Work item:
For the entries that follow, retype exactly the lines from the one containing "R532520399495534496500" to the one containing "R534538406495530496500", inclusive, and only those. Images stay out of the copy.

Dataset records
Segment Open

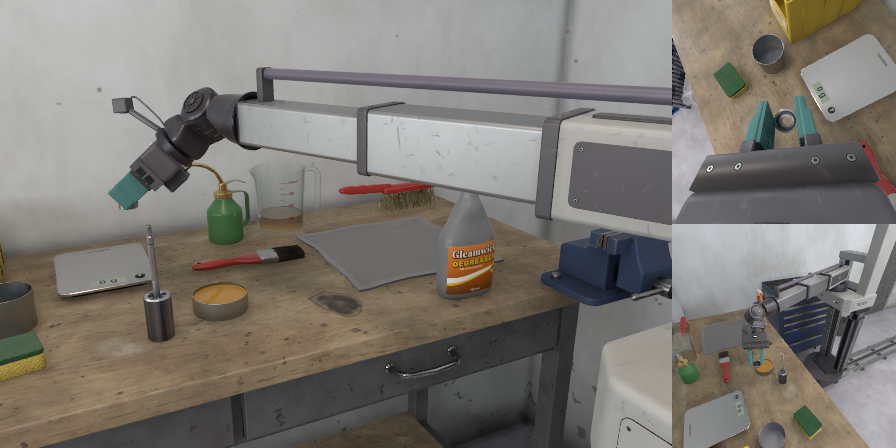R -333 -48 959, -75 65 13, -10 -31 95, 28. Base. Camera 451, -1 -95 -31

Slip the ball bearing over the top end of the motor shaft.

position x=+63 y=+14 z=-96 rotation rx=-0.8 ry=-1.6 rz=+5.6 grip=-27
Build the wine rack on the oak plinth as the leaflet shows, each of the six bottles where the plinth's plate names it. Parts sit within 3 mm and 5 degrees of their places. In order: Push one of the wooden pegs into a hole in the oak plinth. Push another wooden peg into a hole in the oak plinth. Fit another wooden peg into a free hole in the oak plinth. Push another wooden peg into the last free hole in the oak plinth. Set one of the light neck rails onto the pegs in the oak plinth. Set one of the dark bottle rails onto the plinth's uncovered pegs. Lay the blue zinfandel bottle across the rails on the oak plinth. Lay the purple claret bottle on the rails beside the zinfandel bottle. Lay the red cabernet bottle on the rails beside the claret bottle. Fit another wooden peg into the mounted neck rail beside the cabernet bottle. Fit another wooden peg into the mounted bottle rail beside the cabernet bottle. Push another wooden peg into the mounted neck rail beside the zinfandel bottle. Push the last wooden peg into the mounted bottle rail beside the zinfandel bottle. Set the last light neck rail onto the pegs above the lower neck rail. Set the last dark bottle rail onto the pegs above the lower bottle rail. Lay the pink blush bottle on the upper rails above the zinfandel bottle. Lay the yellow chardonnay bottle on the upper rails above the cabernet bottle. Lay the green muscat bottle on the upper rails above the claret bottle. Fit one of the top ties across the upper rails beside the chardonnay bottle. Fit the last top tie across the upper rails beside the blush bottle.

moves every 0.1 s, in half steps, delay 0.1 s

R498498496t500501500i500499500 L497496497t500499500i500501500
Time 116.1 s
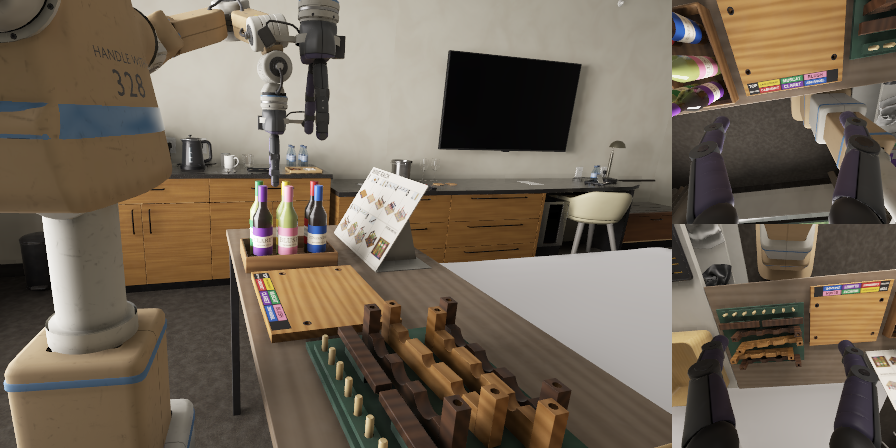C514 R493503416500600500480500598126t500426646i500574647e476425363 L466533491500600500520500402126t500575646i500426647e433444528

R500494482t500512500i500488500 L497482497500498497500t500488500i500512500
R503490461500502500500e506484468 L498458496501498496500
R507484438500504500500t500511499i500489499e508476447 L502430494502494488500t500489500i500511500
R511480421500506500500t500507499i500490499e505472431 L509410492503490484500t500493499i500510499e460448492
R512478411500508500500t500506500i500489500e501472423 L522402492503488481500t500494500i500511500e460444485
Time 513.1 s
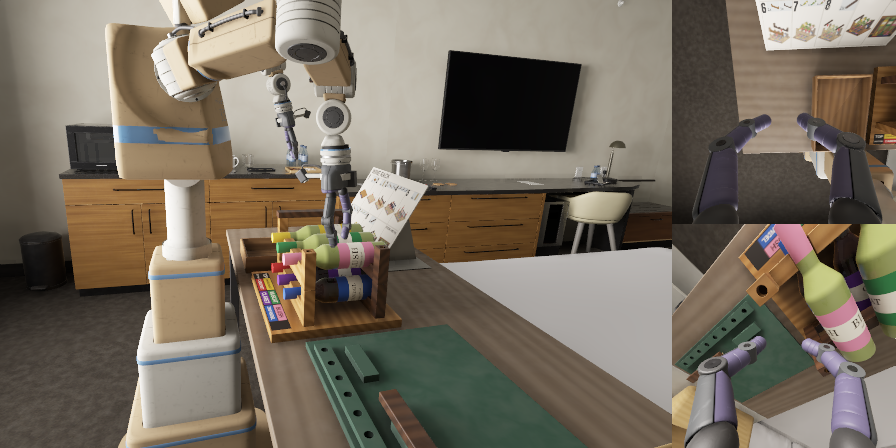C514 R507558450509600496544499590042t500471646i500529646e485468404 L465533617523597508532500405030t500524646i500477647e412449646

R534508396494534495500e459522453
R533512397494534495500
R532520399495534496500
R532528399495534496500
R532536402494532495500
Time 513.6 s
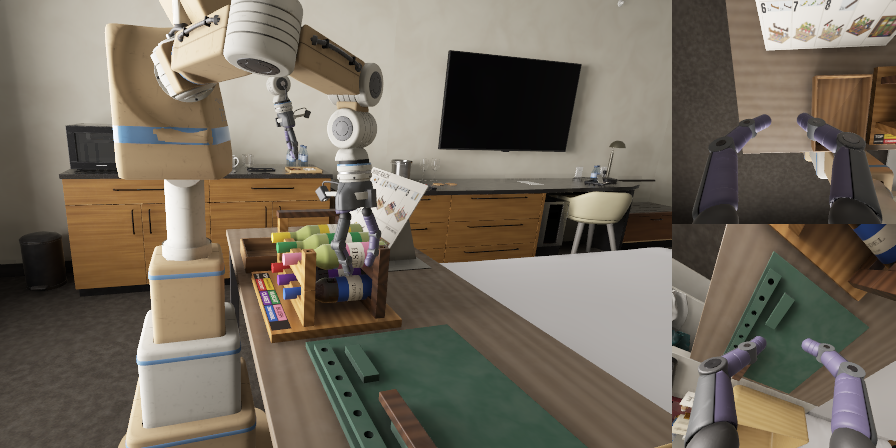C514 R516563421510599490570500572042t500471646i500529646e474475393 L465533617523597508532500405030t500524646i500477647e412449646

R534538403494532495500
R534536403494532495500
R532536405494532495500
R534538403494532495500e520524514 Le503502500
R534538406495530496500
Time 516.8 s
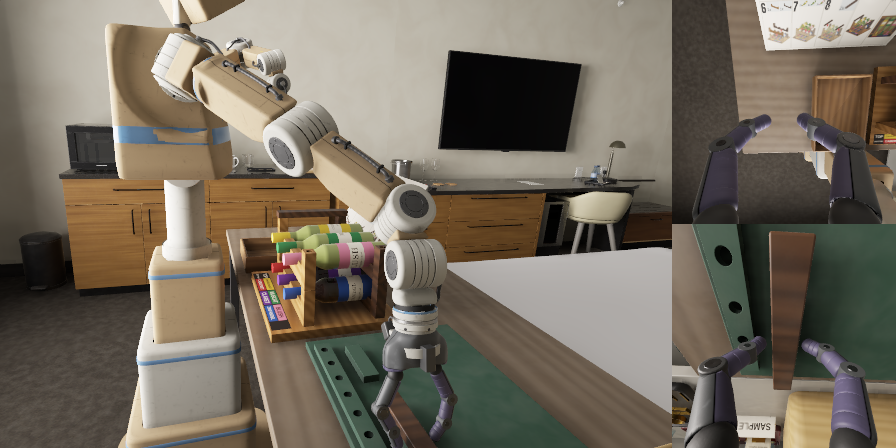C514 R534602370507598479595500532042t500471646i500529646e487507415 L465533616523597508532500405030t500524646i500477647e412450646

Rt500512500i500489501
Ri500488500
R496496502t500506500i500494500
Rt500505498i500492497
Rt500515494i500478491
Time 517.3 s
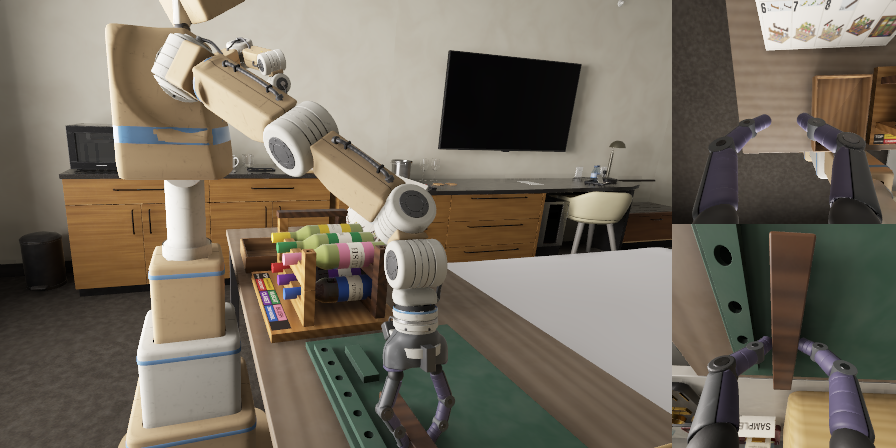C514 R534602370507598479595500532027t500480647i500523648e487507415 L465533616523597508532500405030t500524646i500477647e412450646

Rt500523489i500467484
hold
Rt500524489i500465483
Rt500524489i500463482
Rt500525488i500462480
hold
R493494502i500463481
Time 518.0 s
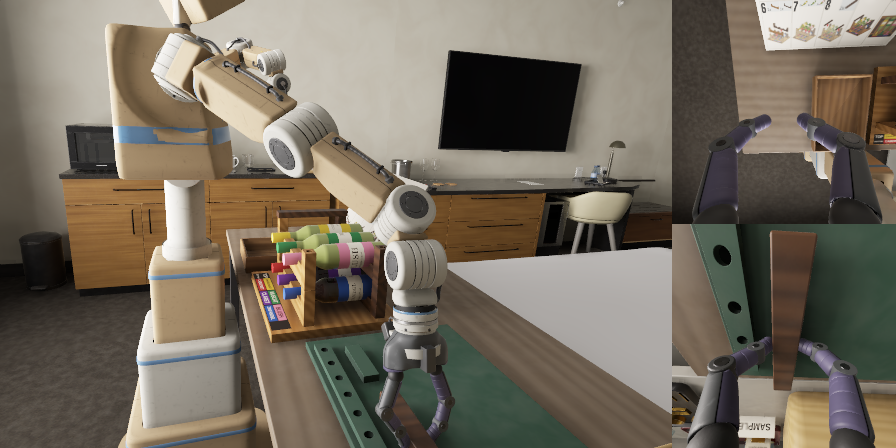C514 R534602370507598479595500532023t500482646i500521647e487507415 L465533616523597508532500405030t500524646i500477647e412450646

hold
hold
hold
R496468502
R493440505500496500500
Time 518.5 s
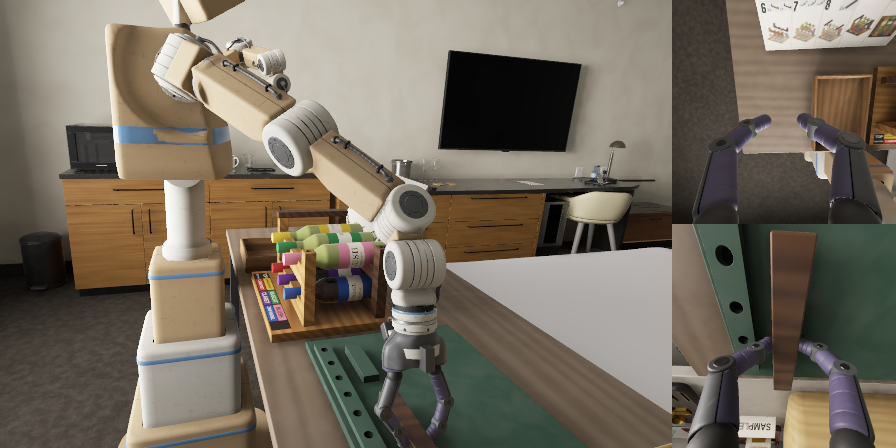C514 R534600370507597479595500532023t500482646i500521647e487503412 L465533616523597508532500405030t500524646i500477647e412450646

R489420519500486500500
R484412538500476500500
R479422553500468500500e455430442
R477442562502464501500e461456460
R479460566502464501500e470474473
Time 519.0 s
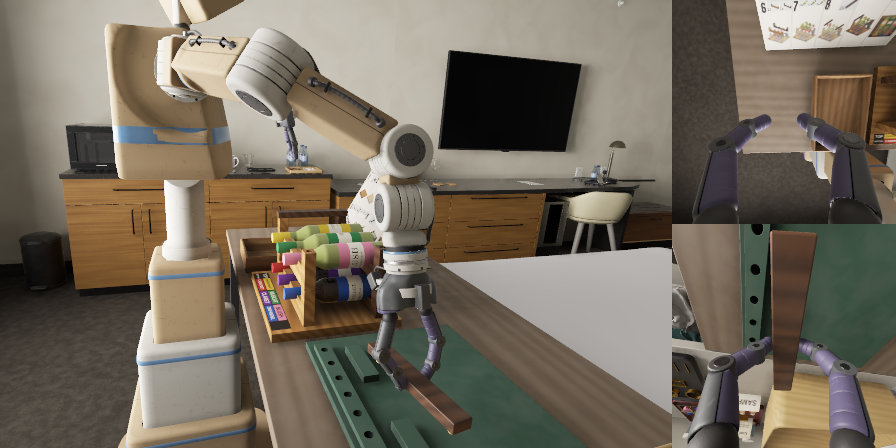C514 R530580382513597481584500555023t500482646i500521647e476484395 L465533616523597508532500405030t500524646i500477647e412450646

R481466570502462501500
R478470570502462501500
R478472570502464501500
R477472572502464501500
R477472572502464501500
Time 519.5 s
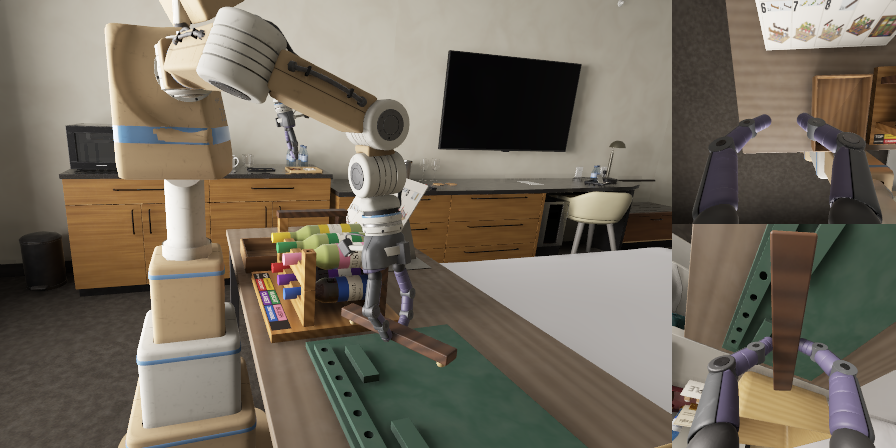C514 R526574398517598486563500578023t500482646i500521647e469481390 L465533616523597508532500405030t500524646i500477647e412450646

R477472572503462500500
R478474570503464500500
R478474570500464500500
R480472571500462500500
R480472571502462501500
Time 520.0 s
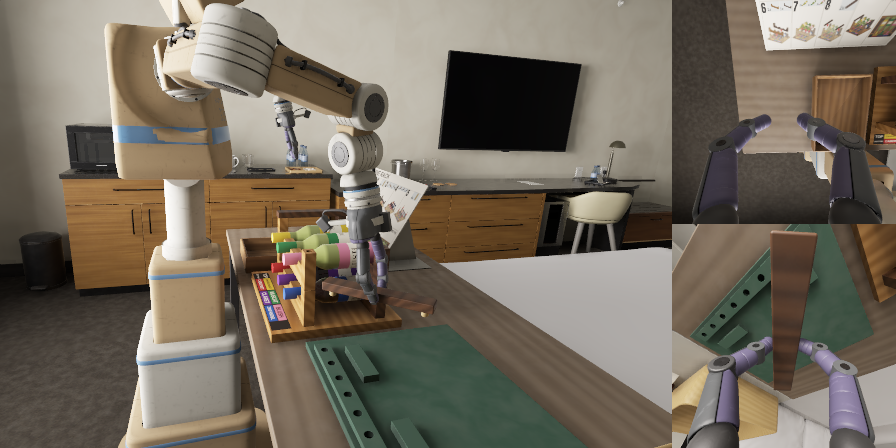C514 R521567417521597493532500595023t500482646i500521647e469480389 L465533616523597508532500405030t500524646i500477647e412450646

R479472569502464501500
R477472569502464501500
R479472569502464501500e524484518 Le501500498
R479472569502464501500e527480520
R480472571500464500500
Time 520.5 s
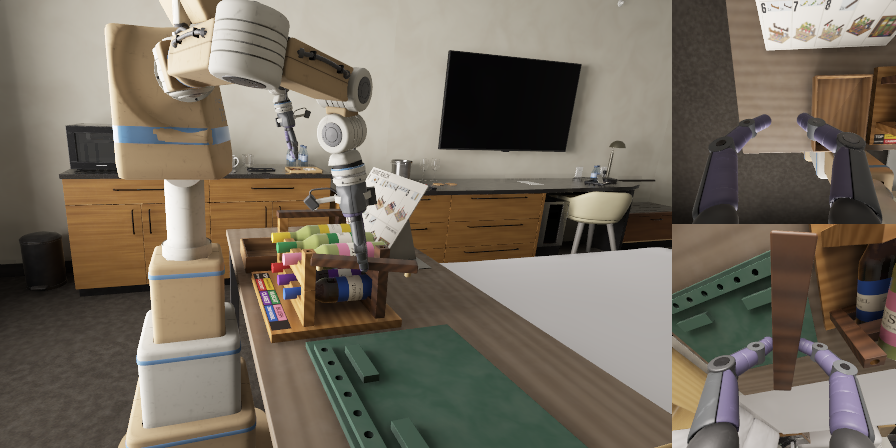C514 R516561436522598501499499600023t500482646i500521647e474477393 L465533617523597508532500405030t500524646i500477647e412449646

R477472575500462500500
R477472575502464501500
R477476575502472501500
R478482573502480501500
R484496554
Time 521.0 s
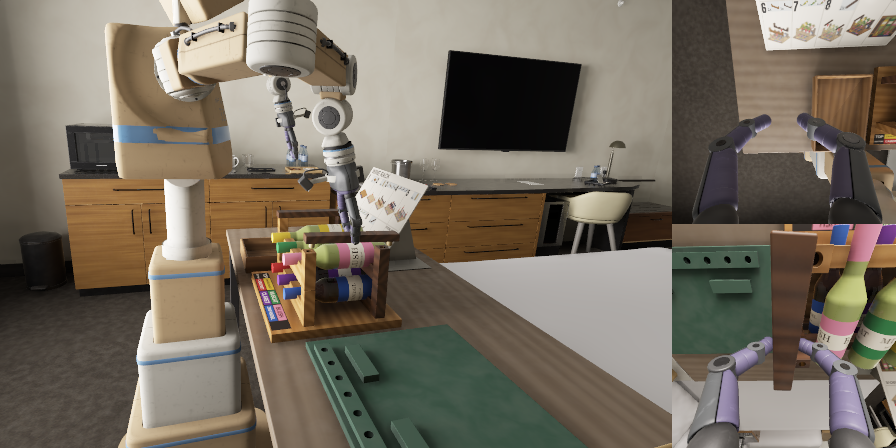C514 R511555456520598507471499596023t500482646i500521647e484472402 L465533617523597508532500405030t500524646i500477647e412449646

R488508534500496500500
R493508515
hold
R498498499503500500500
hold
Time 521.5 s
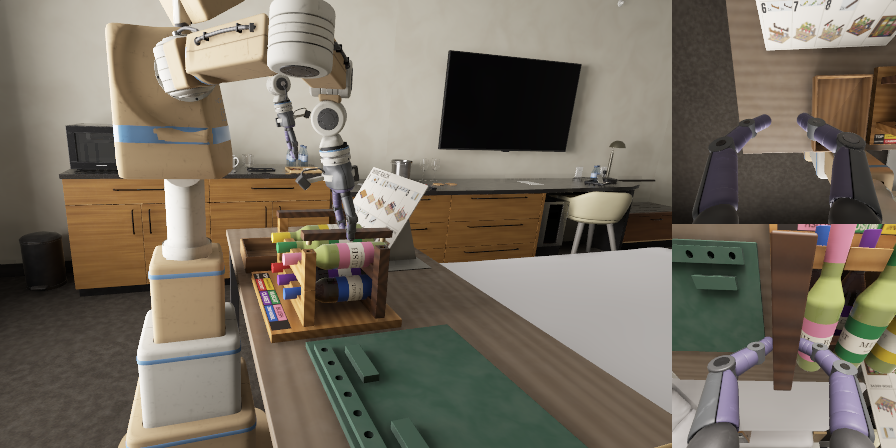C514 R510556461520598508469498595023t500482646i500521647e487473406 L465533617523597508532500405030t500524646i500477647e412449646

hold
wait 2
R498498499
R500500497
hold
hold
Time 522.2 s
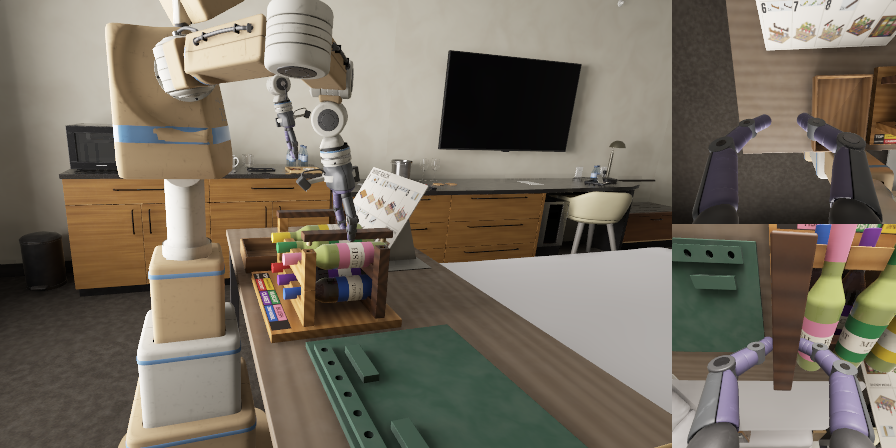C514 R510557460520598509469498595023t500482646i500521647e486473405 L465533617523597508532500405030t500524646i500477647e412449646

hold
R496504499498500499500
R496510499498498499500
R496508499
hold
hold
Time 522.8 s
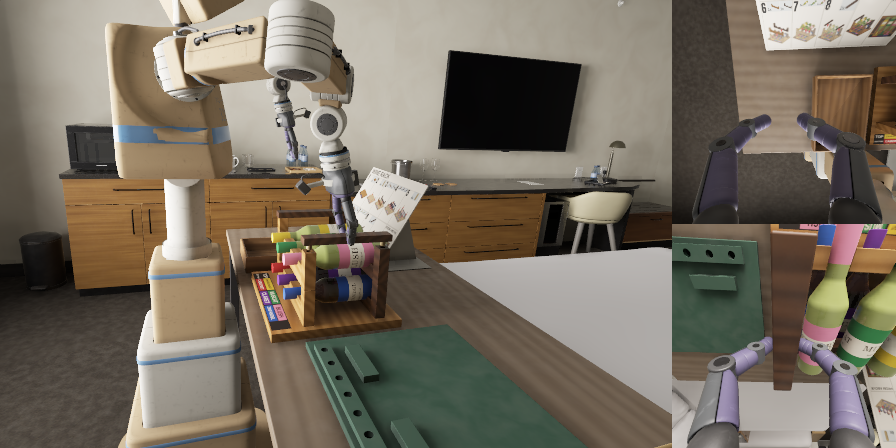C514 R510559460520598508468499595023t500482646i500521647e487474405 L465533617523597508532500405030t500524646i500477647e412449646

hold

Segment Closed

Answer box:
R532520399495534496500
R532528399495534496500
R532536402494532495500
Time 513.6 s
C514 R516563421510599490570500572042t500471646i500529646e474475393 L465533617523597508532500405030t500524646i500477647e412449646

R534538403494532495500
R534536403494532495500
R532536405494532495500
R534538403494532495500e520524514 Le503502500
R534538406495530496500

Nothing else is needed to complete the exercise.